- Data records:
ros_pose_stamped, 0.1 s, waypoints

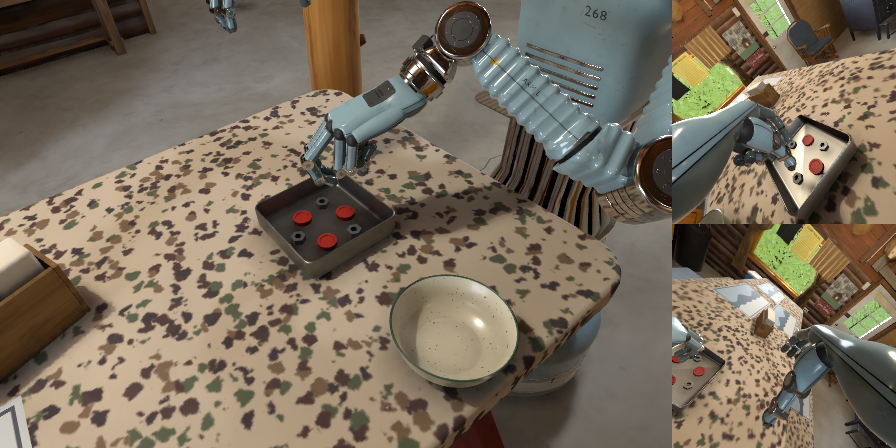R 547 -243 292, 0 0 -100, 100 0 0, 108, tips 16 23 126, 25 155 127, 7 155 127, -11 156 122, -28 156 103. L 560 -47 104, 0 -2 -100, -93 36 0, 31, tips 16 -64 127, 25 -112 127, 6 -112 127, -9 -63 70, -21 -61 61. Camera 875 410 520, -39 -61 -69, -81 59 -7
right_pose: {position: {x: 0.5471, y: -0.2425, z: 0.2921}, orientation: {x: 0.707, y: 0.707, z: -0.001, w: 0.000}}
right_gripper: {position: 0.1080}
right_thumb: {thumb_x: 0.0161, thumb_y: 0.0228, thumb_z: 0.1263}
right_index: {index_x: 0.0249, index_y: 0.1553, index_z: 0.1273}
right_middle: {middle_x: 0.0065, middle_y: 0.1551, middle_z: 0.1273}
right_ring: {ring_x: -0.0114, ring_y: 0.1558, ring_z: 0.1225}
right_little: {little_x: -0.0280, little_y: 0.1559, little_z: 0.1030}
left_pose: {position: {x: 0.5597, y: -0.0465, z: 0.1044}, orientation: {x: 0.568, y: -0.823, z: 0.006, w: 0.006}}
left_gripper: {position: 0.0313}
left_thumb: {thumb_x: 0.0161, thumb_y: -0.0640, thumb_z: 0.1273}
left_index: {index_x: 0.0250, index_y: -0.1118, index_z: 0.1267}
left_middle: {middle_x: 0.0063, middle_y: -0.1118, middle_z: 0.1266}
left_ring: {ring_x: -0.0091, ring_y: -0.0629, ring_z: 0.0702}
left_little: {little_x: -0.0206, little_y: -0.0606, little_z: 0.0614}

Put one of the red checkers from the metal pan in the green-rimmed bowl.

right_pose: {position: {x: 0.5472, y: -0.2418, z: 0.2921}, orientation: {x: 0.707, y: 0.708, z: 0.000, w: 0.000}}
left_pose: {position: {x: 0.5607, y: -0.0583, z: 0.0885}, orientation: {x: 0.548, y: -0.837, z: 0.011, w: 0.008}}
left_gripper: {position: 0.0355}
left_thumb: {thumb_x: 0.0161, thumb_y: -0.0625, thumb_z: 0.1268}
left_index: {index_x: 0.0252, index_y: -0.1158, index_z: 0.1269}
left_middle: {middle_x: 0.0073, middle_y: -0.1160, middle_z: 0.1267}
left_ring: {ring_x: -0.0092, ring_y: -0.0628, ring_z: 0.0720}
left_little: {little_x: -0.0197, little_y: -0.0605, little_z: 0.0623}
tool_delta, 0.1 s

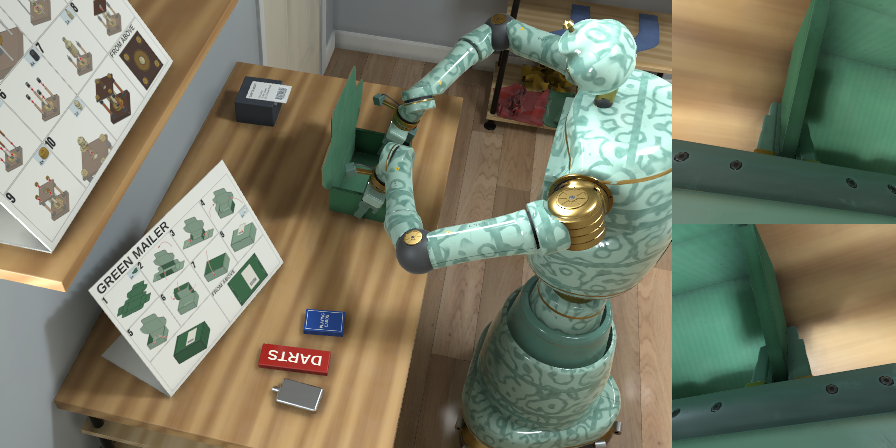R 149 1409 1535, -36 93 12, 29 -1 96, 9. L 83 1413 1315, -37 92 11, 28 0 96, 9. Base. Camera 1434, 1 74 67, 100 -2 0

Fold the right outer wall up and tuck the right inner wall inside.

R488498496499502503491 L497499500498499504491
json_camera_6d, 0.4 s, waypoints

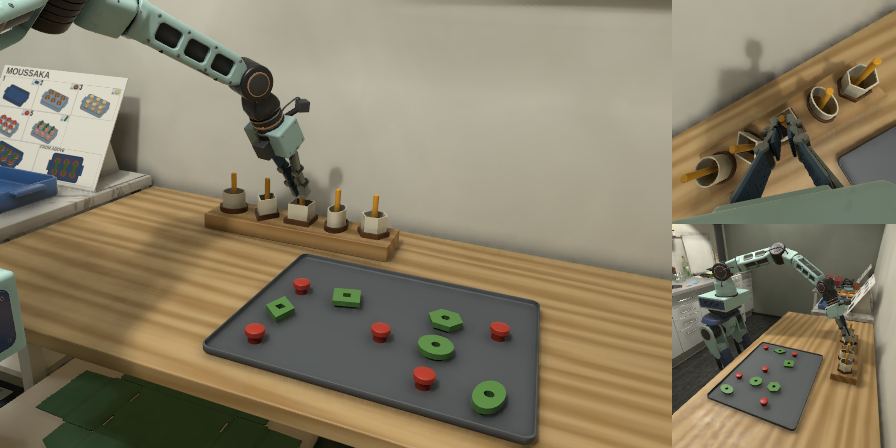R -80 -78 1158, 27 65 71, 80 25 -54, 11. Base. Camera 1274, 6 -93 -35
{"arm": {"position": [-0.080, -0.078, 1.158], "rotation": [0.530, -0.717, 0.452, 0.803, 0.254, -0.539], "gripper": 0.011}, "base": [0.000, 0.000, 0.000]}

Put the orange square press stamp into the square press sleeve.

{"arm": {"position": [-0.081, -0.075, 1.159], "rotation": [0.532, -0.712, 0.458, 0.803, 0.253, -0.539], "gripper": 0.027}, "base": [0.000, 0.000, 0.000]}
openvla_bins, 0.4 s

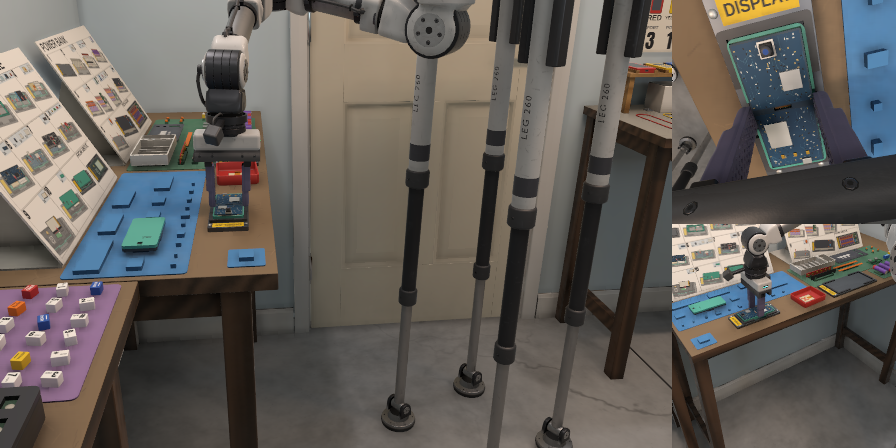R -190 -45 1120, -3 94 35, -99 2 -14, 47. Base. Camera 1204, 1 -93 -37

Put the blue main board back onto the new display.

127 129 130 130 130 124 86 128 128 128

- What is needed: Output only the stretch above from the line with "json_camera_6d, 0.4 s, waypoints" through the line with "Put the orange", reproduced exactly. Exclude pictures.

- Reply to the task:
json_camera_6d, 0.4 s, waypoints

R -80 -78 1158, 27 65 71, 80 25 -54, 11. Base. Camera 1274, 6 -93 -35
{"arm": {"position": [-0.080, -0.078, 1.158], "rotation": [0.530, -0.717, 0.452, 0.803, 0.254, -0.539], "gripper": 0.011}, "base": [0.000, 0.000, 0.000]}

Put the orange square press stamp into the square press sleeve.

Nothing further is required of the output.